An increase in 7β-OHC appears to be a biomarker of cardiovascular risk [47]. Björkhem showed that there was a considerable rise in 7β-OHC levels in patients exhibiting rapid progression of carotid atherosclerosis [48].
Due to its pro-oxidant and pro-inflammatory properties, it is now well established that 7KC contributes to the development of atherosclerosis [31]. 7KC has been shown to contribute to the pathophysiology of atherosclerotic plaques. It induces an increase in the expression of cell adhesion molecules (Inter Cellular Adhesion Molecule-1 (ICAM-1), Vascular Cell Adhesion Protein-1 (VCAM-1) and E-selectin due to the elevation of ROS at vascular endothelial cells level, which promotes the recruitment of macrophages to plaques in the early stages of the pathology [26].
A recent study investigated in-depth proteomic profiling and showed the effects of 7KC on the macrophage proteome. Atherogenic/M1 indicators, cholesterol metabolism, biosynthesis and transport, and nutrient transport in general were among the dynamic alterations that 7KC independently mediated. These effects prime the macrophage, increasing the release of important pro-inflammatory factors, including TNFα release triggered by LPS [49].
In human atherosclerotic plaque-derived monocytes and macrophages, 25-OHC contributes to the production of foam cells and stimulates the release of pro-inflammatory cytokines and chemokines, including IL-1, IL-6, IL-8, CCL5, and M-CSF. However, in certain situations, 25-OHC can block the Akt/NFB signaling pathway, induce IFN, repress SREBP, and antagonize inflammasomes, all of which can reduce the activity of inflammasomes [50].
Other oxysterols aid in the rupture and erosion of plaque in advanced atherosclerotic lesions. For instance, it was noted that α-triol promotes smooth muscle cell calcification, which damages the artery wall [51].
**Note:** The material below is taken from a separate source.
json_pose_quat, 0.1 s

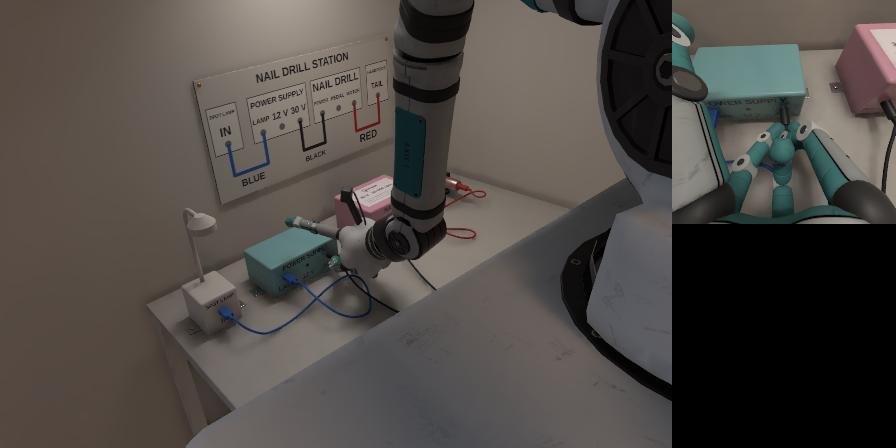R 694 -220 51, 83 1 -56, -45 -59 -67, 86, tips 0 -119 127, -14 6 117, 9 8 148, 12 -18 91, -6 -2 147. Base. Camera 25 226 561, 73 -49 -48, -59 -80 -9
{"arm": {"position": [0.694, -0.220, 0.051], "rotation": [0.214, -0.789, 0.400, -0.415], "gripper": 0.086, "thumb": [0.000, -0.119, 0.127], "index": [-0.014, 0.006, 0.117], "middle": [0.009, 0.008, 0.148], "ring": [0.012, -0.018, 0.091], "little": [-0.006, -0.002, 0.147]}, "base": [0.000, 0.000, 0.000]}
2.2. Neurodegenerative Diseases
Among the neurodegenerative diseases where the increase of the oxysterols amount was noticed are Alzheimer’s disease, Parkinson’s disease, amyotrophic lateral sclerosis (ALS), Huntington’s disease, multiple sclerosis, and X-linked adrenoleukodystrophy (X-ALD). The most commonly accepted forms of oxysterols that may contribute to the pathophysiology of neurodegenerative disease phases are 24(S)-OHC and 27-OHC, 7KC, 7β-OHC, 7α-OHC, 25-OHC, 27-OHC, 5,6α-epoxycholesterol, 5,6 β-epoxycholesterol, 4β-OHC, and 4α-OHC [52].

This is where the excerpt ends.